Could Russia swing the next presidential election?
We know that the Russians conducted a massive electoral interference operation in the 2016 presidential election, and that they are likely to do so again in 2020. Moreover, we have some data to quantify the scale of Russian interference in 2016. One source reports that Russia’s Internet Research Agency (IRA) generated 67,502 organic posts on Facebook, 116,205 organic posts on Instagram, and more than 8 million posts on Twitter. Facebook users shared IRA posts almost 31 million times and liked IRA posts almost 39 million times. IRA posts on Instagram “garnered almost 185 million likes.”
This quantitative information establishes that Russia succeeded in grabbing the attention of millions of social media users. However, the available data does not answer the most important question: did Russia actually alter the outcome of the 2016 presidential election?
The honest answer is that we simply do not know. For members of Congress who are drafting legislation to combat Russian interference, the answer matters enormously. Therefore, Congress should act now to fund an independent, nonpartisan task force to measure the actual impact of Russian electoral interference in the upcoming 2020 election.

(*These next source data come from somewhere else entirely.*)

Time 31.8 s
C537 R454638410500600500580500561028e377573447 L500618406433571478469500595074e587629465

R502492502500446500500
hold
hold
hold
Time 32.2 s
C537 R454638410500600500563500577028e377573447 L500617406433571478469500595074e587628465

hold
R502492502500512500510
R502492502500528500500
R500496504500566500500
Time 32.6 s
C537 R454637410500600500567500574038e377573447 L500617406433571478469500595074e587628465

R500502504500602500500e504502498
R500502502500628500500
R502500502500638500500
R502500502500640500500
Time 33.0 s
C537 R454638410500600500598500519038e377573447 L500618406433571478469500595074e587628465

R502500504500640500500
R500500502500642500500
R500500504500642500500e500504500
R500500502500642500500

The following — admittedly, imperfect — analogy highlights the importance of measuring effects. After the Sept. 11 attacks in 2001, the United States made dramatic changes to airport security procedures. Those changes involved major invasions of privacy for some people and significant administrative hassles for all commercial airline passengers. Even so, people accepted the need for drastic changes because the attacks were so obviously destructive. If the United States had thwarted the attacks before they happened, we might still be using the far less intrusive procedures that existed in the 1990s.
As with airport security, the measures that would be most effective in combating Russian electoral interference via social media would likely infringe upon individual privacy rights and create significant administrative hassles for social media users, not to mention possible restrictions on free speech. If we knew that Russia’s election interference campaign actually changed the outcome of a presidential election — even in just one state where the race was extremely close — Congress would have a valid justification for enacting fairly draconian restrictions on social media users to block future Russian interference.
However, absent compelling evidence that Russia actually succeeded in changing electoral outcomes, the American public will rightly resist overly restrictive regulations. Therefore, to design an intelligent legislative response to Russian interference, Congress needs better information about the effect of such interference on electoral outcomes.
Congress should appropriate money now to fund an independent, nonpartisan task force to study the effects of Russian electoral interference in the 2020 election. To obtain useful data, the task force should begin its work six to 12 months before the election. The task force should conduct a detailed survey of eligible voters in several key battleground states, such as Michigan, Pennsylvania, and Florida. Survey participants would answer a series of election-related questions on a monthly basis in the months preceding the election, and again after the election. All participants would have to agree to allow task force members to monitor their social media usage for a period of several months.
The legislation should also require major social media companies to cooperate with the task force to facilitate collection of data about social media usage. To ensure collection of the highest-quality data, task force members should include individuals with substantial expertise in social science methodology.
The American public deserves to know whether Russia’s election interference operation might actually alter election outcomes. If not, any federal regulation of social media platforms designed to combat Russian interference should be executed with a light touch that merely tinkers at the margins. Conversely, if the evidence establishes a significant probability that Russian interference did or could alter election outcomes, Congress would be justified in enacting more intrusive regulations.
Either way, the first step is to collect better data. Congress should act now to collect the information necessary for informed decision-making about the best way to address the ongoing threat to the integrity of electoral democracy in the United States.
David Sloss is the John A. and Elizabeth H. Sutro Professor of Law at Santa Clara University. He is currently writing a book on information warfare and social media.